Сброшенный корсет — страница 11 из 67

— Желанный? — воскликнул генерал. — Ты мой почетный гость, Шандор-бачи. Вражда похоронена. Я был не прав. Прошу прощения. Заблуждался.

И оба господина обнялись. Затем граф обернулся ко мне, положив холеные руки мне на плечи.

— Она меня не опозорила, — похвалил граф, — не теряется на сцене, играла отлично, и платье ей очень к лицу. К тому же, она снова принесла мне удачу. Я выиграл пари.

— Пари? — перебила Эрмина. — Мне никто не говорил о пари.
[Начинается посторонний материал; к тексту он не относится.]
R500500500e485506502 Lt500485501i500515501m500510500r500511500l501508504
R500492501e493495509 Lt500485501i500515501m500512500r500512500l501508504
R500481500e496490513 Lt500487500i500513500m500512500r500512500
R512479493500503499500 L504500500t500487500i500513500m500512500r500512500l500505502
Генерал откашлялся, явно испытывая неловкость.

— Ну, было дело, дражайшая кузина, не сердитесь… эта маленькая отважная голубка… Я в ней сомневался. Я поспорил со своим кузеном, что не позже второго акта она не выдержит и расплачется. «Шандор, — сказал я, когда она появилась на сцене в своем платье с рюшами, ни разу не оглянувшись ни вправо, ни влево, — подожди. Это будет величайшее фиаско со дня растреклятого грехопадения. Ты будешь рвать на себе волосы, жалея, что приехал в Эннс. Так она тебя опозорит».

— Двадцать гульденов! — промолвил граф Шандор и протянул руку.

— Получишь завтра. Честное слово гусара. Но, милые дамы, вернемся к музыке. Хочу побаловать вас за ужином. Я привез с собой своих цыган — переманил их у Эстергази. Мой Примас, он играет на скрипке, такого еще мир не слыхивал. Не красавец, похож на безумного павиана, но с таким перцем в крови. — Он схватил Эрмину за руку и поцеловал. — Дорогая моя! Мои поздравления! Такая девочка! Шандор, пойдем! Нам пора. Мне надо с тобой поговорить. Позвольте откланяться… и целую ручки.

— Почему он сказал «кузина»? — спросила я, едва он вышел.

— Венгры всегда ведут себя так, словно они со всеми в родстве. Каждый является дядюшкой — бачи — или тетушкой — нени. Это ничего не значит, забудь об этом. Вот что, я пойду разыщу принцессу Валери и представлю тебя ей. Никуда не уходи. Я сейчас вернусь.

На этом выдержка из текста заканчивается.